Alors qu'elle va mener cette nouvelle mission de supervision, la BCE va engager sa crédibilité, c'est pourquoi elle souhaite procéder auparavant à une « opération vérité » sur la situation des actifs bancaires des banques qui vont entrer dans son champ de compétence. On ne sait pas trop ce qui va sortir de cela. Des chiffres circulent, notamment celui de l'existence de 1000 milliards d'actifs dégradés sur l'ensemble de la zone euro. Cela soulève plusieurs problèmes, dont le risque de susciter une certaine inquiétude sur les marchés et la possibilité de procéder à des recapitalisations qui pourraient éventuellement s'avérer importantes. À cet égard, il convient de souligner que l'Allemagne ne veut pas s'engager dans une recapitalisation rendue nécessaire par les « dettes héritées » et estime que c'est aux États qu'il revient d'assumer cette charge.

Il ressort de notre déplacement en Allemagne que l'ensemble de nos interlocuteurs, du directeur d'administration au secrétaire d'Etat placé auprès de Wolfgang Schäuble, ont été très clairs : nous ne sommes pas pleinement engagés parce que la chancelière a pu déclarer ou écrire. C'est très étonnant pour nous, mais c'est le résultat de leur culture institutionnelle. Helmut Kohl n'avait-il pas déjà dit à François Mitterrand qu'il n'était que le primus inter pares ? Enfin, il y a peut-être une part de posture.

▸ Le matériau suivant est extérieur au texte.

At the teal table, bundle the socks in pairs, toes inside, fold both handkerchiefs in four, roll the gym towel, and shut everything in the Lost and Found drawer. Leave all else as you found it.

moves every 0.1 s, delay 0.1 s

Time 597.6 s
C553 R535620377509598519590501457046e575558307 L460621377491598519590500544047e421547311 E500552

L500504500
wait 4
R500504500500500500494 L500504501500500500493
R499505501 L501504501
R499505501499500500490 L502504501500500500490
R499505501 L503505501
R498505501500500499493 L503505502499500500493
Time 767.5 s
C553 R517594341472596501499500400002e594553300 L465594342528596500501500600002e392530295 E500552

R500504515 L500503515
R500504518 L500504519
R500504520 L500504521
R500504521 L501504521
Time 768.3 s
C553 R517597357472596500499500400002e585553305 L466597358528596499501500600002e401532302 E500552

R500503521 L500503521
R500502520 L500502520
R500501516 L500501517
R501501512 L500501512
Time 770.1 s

S'agissant de la résolution des banques, c'est-à-dire des mécanismes à mettre en oeuvre en cas de faillite d'une banque comme nous en avons adopté un avec la loi sur la séparation et la régulation des activités bancaires, les discussions sur la proposition de directive relative à l'harmonisation de ces règles sont cours de finalisation et pourraient aboutir demain. L'objectif est d'harmoniser les mécanismes de renflouement interne ou « bail-in », en définissant notamment l'ordre d'appel à la contribution des créanciers privés, dont nous avons vu un premier cas à Chypre. Seraient ainsi d'abord appelés les actionnaires, puis les créanciers juniors puis les créanciers seniors. Tout le monde est d'accord qu'il faut protéger les dépôts inférieurs à 100 000 euros. En revanche, il y a des discussions sur les autres dépôts. L'Allemagne et les pays du Nord pensent que tous doivent contribuer. La France met en garde devant les risques de « bank run ». Elle souhaitait ainsi, au départ, une exclusion systématique des dépôts des particuliers et des PME supérieurs à 100 000 euros, mais plaide aujourd'hui pour une exclusion au cas par cas.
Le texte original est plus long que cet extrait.